Evidence from neurologically normal subjects suggests that repetition priming (RP) is independent of semantic processing. Therefore, we may expect patients with a selective deficit to conceptual knowledge to exhibit RP for words regardless of the integrity of their semantic representations. We tested six patients with semantic dementia (SD) on a lexical decision task that incorporated four different lags between first (baseline) and second (primed) presentation of repeated words.
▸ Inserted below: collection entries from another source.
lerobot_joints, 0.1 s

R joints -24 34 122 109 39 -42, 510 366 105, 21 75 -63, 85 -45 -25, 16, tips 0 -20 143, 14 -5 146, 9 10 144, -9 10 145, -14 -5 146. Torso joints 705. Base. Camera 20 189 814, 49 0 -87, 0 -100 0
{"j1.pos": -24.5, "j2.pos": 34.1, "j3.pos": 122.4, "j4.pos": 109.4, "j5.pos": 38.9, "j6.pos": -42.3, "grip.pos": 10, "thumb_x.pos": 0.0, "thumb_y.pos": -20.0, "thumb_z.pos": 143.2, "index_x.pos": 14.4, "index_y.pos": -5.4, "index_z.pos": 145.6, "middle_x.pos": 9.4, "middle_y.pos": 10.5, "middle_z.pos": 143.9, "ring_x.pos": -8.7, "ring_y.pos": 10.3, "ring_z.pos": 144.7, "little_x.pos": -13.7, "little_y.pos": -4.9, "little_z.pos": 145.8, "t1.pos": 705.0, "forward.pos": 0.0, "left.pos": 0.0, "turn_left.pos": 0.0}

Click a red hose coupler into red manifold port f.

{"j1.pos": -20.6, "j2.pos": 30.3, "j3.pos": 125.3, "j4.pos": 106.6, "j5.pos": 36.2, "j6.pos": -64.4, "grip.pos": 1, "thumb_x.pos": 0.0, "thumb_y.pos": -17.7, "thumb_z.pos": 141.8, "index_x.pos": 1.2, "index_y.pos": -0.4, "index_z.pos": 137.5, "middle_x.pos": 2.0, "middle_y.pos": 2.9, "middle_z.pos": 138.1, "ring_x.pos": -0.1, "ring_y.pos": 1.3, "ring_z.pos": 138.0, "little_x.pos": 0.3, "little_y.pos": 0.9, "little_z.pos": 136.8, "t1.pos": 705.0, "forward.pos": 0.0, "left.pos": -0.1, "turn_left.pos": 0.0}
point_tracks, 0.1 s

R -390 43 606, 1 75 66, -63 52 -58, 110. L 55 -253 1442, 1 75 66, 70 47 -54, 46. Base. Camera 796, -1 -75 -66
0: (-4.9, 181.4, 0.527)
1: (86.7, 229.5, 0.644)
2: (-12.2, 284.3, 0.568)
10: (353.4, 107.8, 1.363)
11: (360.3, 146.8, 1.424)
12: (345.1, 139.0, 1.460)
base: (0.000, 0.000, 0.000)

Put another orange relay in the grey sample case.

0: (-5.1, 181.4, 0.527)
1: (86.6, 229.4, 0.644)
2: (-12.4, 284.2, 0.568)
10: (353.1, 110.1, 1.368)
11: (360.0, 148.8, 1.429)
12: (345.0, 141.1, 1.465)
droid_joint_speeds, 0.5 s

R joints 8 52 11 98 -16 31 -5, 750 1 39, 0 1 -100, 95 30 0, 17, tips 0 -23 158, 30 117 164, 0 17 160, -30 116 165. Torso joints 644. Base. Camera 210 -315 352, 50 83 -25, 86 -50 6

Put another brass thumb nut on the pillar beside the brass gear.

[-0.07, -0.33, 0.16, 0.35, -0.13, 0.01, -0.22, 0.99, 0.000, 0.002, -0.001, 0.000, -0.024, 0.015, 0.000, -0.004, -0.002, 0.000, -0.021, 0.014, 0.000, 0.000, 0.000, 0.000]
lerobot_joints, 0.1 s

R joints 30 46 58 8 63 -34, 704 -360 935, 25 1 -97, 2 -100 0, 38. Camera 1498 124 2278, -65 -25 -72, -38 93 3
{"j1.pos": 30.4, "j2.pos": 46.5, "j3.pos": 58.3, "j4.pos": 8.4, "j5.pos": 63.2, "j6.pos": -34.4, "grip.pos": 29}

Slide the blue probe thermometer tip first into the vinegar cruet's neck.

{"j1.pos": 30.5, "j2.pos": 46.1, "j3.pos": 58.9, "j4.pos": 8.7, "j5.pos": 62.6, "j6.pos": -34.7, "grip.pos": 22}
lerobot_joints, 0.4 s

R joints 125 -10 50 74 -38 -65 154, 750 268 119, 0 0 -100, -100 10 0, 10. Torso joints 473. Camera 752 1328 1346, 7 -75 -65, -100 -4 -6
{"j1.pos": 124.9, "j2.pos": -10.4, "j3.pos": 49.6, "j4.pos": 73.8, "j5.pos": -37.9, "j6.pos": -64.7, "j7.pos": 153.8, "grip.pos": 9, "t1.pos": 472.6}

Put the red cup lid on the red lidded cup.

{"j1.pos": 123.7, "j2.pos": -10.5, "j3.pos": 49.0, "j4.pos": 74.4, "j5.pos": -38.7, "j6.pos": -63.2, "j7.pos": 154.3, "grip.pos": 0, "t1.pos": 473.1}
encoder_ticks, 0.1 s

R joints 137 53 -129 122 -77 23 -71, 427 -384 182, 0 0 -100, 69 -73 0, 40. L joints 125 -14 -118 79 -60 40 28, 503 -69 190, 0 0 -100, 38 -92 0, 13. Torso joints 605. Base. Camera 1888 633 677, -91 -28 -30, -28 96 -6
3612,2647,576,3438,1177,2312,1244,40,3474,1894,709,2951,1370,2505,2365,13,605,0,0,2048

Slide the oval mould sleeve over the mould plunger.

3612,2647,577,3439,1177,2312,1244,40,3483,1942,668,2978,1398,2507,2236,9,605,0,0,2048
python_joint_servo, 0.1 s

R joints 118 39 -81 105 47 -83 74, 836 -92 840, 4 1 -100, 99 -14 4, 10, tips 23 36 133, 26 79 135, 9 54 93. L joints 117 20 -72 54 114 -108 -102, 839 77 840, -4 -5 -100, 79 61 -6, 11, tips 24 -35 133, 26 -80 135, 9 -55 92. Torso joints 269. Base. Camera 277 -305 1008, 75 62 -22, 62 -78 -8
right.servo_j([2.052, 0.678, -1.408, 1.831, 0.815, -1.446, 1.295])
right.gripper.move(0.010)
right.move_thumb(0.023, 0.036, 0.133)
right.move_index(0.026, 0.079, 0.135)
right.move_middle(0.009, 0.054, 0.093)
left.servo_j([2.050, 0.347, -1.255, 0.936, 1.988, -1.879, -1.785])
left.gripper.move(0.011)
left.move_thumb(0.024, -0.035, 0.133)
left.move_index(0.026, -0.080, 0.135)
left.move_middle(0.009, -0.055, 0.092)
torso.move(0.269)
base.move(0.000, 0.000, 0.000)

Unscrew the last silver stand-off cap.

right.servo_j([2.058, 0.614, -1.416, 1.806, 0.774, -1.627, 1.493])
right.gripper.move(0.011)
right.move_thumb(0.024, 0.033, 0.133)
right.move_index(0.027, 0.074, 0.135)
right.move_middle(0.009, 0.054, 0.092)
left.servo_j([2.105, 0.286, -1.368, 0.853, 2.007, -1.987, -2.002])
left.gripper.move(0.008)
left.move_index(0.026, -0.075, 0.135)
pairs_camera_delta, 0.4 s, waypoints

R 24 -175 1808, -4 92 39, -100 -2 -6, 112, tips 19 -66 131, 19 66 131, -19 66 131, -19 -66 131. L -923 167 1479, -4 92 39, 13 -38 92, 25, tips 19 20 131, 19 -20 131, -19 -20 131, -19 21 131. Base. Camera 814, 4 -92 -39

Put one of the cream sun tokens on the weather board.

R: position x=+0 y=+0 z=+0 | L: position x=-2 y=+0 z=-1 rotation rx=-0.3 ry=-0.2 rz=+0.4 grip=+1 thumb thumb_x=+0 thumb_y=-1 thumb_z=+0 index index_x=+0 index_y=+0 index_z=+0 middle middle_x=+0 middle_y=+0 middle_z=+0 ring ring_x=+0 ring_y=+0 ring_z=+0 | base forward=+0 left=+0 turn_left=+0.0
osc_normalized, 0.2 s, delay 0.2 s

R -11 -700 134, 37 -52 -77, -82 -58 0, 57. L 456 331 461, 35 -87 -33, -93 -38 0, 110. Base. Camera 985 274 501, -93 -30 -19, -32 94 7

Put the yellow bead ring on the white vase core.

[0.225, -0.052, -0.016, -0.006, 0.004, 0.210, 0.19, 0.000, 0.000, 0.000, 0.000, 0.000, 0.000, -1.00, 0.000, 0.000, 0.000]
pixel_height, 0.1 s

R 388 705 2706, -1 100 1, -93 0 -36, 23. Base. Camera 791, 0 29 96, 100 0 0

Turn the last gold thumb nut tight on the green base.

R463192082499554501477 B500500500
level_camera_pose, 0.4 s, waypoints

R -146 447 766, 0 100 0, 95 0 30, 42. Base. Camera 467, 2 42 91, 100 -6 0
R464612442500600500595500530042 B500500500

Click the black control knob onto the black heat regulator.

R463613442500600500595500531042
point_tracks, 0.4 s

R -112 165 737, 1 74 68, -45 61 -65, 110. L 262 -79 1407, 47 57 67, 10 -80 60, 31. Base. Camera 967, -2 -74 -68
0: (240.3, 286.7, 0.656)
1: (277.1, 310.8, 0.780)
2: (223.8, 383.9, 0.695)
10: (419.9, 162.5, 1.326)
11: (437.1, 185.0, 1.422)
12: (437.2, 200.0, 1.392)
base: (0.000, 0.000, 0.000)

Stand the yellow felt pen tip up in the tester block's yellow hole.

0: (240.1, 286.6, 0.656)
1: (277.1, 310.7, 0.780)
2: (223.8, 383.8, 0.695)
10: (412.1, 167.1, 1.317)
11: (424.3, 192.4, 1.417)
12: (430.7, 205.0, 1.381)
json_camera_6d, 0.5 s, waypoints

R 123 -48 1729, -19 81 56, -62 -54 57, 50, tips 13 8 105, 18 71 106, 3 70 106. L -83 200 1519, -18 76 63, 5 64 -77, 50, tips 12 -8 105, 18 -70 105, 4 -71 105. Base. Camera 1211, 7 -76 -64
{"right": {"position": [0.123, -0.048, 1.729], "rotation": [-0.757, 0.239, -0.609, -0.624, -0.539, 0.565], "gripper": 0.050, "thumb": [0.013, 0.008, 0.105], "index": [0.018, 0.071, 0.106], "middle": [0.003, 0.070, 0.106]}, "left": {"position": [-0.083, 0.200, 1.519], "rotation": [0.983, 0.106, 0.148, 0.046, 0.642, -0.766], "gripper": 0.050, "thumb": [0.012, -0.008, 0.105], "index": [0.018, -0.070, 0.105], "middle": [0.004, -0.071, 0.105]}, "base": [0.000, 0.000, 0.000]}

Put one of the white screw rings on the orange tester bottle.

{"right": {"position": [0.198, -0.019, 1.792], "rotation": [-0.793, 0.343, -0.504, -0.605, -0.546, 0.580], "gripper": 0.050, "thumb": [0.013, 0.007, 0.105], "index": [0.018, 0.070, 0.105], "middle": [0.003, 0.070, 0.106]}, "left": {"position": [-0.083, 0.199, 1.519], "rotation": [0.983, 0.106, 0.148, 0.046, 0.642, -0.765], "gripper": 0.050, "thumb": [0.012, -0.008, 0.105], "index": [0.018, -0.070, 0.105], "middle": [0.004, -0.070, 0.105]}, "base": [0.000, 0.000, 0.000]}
The patients exhibited significant RP that was greater for words that were categorised as semantically ‘degraded’ than for words categorised as ‘known.’ This RP advantage for semantically degraded words declined as lag increased. The patients also demonstrated hyperpriming, and a significant correlation was identified between baseline response time and RP in SD but not in controls. These findings indicate that level of semantic knowledge about a word influences both baseline lexical decision performance and RP of that word. The observed hyperpriming can be parsimoniously explained by a cognitive slowing account.

Item Type: Article
Date Type: Publication
Status: Published
Schools: Psychology
Systems Immunity Research Institute (SIURI)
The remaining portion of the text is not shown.